The Ichiban made a big show of gathering up his training manual and treating it
with great reverence, while thinking: Intercourse through SLOP, but which SLOP—
the picture cards? the Wh-questions? The pointing? The snakey thing that went up the
man’s butt? He was overflowing with the intricacies of language teaching
methodology, and he resolved to never-EVER do anymore one-day intensive
trainings.

He stood there at Titty’s desk, unsure of what to do next. The school exuded—
to him, anyway—the unmistakable suggestion of lewd shenanigans; the place reeked
of repression, of squashed sexual needs—of another dimension with kinky almostsex,
like everyone in the school bubbled over with rampant testosterone, yet with no
understanding of what to do with it.

“You have successfully internalized S.L.O.P. methodology,” the teal Dango
announced.

For the Ichiban, despite his misgivings, it was kind of a profound moment. Titty
turned from her prospective student and jumped up, clapping and bowing forward in
her epileptic epiphany, squeezing her arms against her sides, bleating like a sheep,
“Owwww!”, her wayward tooth poking out at a near ninety-degree angle like it had
its own plans.

To the Ichiban, it was a little like being knighted—he couldn’t feel the change,
exactly, but he trusted it. Sort of.

He had become a real English teacher. Kind of.

He was good to go. Maybe.

He should be excited, but instead, as they waved at him from the doorway, he
left Slop Bucket with genuine qualms. His first lesson was the next day, and the
Ichiban remained clueless as to how to teach English.

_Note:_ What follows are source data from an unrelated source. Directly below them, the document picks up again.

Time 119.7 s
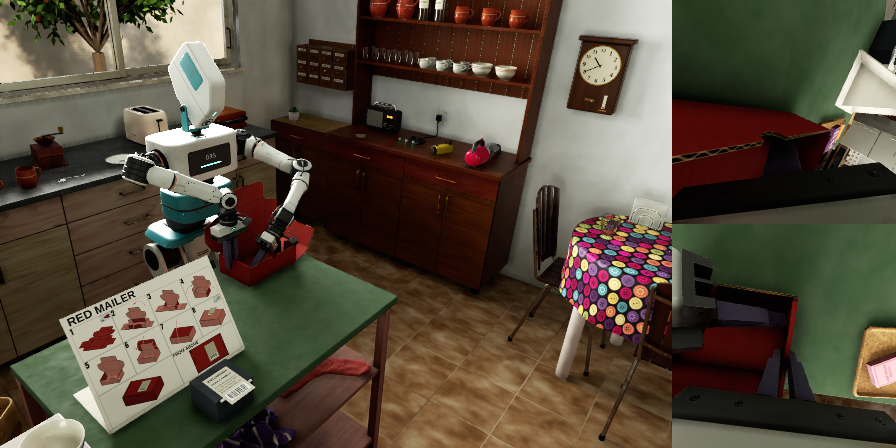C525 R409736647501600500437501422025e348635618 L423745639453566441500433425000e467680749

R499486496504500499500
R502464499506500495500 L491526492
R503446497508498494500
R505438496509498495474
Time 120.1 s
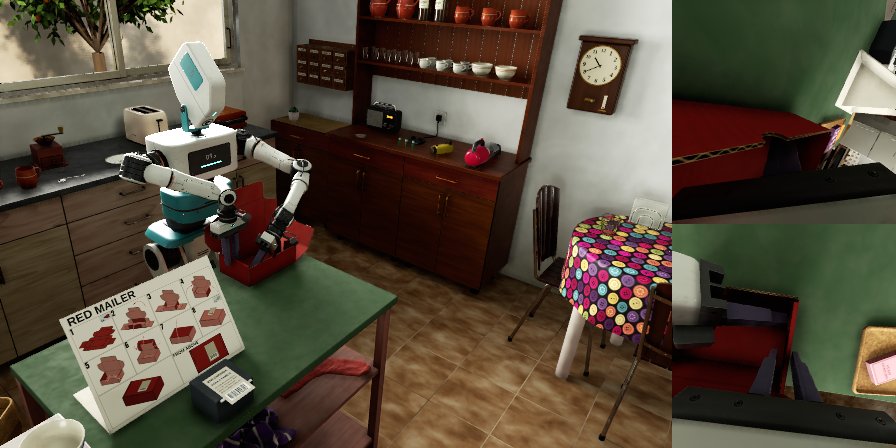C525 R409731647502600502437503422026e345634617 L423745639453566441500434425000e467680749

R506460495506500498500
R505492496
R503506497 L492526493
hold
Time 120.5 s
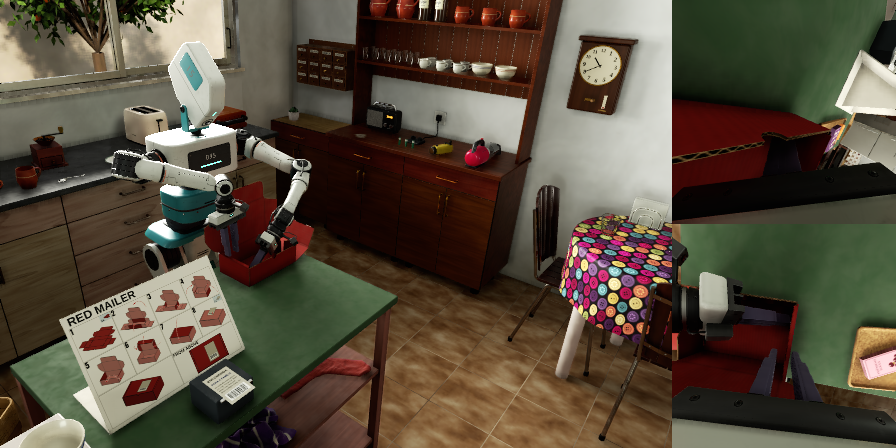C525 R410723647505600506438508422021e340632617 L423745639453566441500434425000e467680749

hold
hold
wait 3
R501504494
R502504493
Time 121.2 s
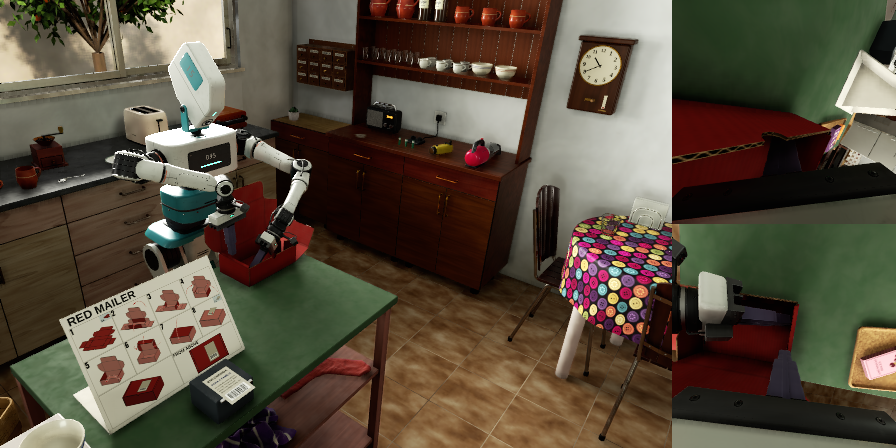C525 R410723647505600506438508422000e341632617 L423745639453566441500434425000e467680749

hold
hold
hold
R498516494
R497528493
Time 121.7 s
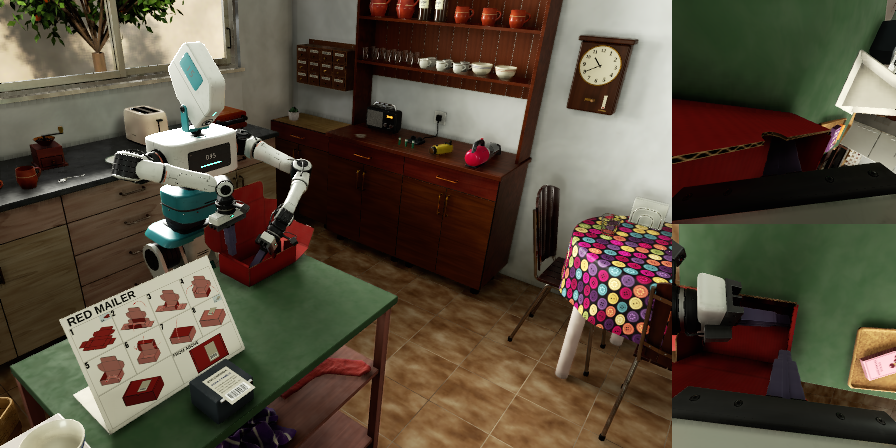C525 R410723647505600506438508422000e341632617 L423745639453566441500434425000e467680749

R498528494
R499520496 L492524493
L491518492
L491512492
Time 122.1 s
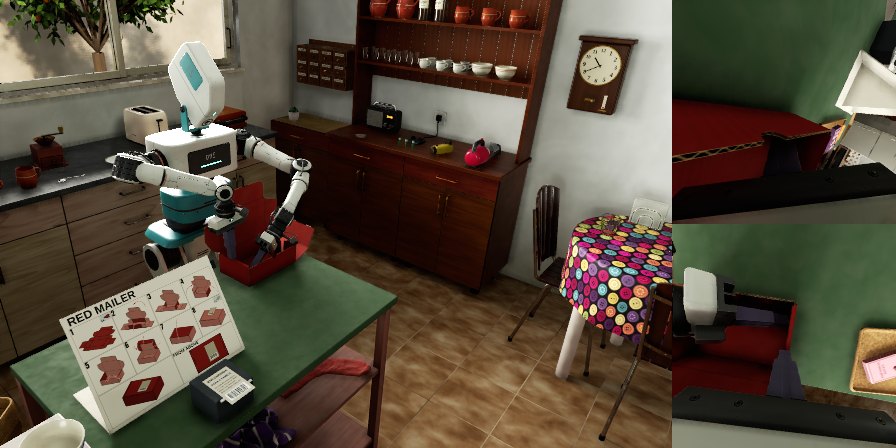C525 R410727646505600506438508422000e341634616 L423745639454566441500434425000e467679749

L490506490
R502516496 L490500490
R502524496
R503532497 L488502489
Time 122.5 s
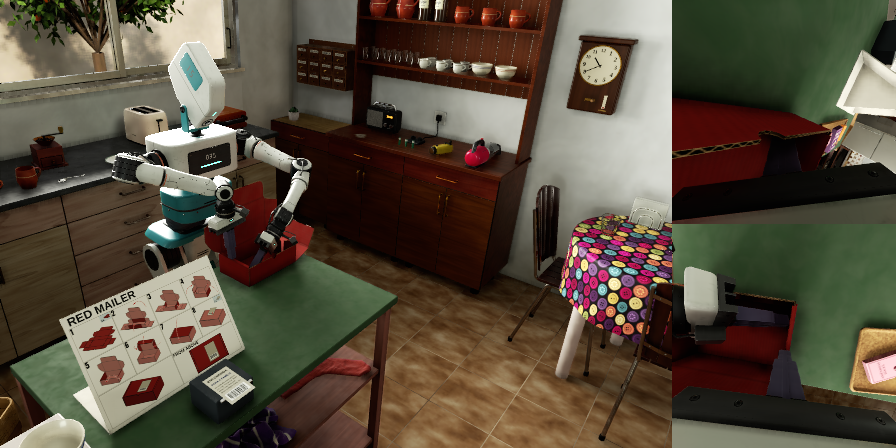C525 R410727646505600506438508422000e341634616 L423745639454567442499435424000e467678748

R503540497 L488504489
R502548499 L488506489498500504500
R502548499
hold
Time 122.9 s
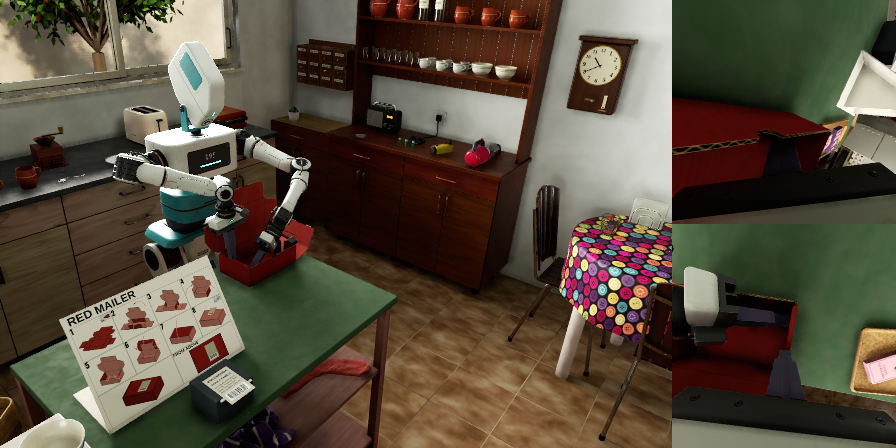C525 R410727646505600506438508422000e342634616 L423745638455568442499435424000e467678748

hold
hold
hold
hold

The Dango and Titty knew the neighborhood, and they pointed in the direction
of his new home (home, of course, being Happy House), the Dango cocking his
fingers like a gun and shouting, “Intercourse Through SLOP!” before pretending to
shoot the Ichiban. And the blue Slop Bucket sign had lit up, the neon glowing like a
gentle aura.

He started along the road, one with the little circles etched into the cement,
unaware of his own gentle aura that newcomers possess; an aura that seeped into the
twilight air of Japan, and that would leach into the walls of the little inn called Happy
House; an aura that said:

“I am new. I am safe. I am delicious!”